Introduction

This is a small CREAM stress test suite developed in python. It provides stress testing of CREAM service and a utility script monitoring target hosts and/or services, gathering the data and then plotting it. It is a work in progress and more features will be included in the future. The test suite supports Scientific Linux 6.If an SL5 compliant version is required, please feel free to contact me. Also, it can be easily ported to any Linux platform. (anyone wanting to use the test suite in a non supported environment, please feel free to contact me)

For news and more info, you can follow us on Twitter and Posterous!

Scientific Linux 6 Installation

The test-suite has to be run in a host which has the capabilities to submit jobs to a CREAM endpoint. Namely, an EMI-UI is ideal for the job.

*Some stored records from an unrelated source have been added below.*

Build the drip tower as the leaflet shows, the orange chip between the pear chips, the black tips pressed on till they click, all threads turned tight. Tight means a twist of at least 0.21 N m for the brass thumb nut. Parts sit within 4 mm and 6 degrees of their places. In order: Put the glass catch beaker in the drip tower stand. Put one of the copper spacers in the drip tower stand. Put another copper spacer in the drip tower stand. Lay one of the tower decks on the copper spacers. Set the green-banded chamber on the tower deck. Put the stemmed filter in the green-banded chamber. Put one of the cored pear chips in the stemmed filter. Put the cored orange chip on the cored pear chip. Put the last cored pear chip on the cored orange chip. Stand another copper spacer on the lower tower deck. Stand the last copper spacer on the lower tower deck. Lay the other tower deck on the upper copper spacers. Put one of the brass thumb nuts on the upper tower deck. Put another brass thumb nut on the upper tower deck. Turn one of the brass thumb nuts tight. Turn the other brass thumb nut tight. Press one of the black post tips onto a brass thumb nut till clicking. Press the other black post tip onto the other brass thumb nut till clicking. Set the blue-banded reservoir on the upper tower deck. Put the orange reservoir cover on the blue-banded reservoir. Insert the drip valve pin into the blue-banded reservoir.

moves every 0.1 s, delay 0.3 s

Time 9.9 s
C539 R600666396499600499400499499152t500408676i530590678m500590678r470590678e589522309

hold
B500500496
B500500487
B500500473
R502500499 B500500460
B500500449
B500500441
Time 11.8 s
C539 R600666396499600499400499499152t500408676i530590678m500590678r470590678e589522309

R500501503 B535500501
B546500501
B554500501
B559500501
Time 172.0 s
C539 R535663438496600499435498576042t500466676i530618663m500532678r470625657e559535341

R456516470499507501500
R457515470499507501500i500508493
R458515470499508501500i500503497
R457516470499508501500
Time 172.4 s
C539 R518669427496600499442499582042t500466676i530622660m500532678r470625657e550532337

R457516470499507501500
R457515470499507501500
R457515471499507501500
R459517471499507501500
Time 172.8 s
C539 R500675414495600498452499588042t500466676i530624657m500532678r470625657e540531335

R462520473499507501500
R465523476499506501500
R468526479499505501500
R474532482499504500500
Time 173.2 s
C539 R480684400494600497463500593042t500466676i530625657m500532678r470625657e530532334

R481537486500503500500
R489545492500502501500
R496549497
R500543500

In order to install the test-suite, execute as root:

wget http://yum.gridctb.uoa.gr/repository/robot_testing_sl6.repo -O /etc/yum.repos.d/robot_testing_sl6.repo
yum install cream_stress_test
(please note that the dependencies are automatically taken care of. Also,in previous versions, the robot_testing repository had to take precedence over the standard SL repos. This is no longer the case.)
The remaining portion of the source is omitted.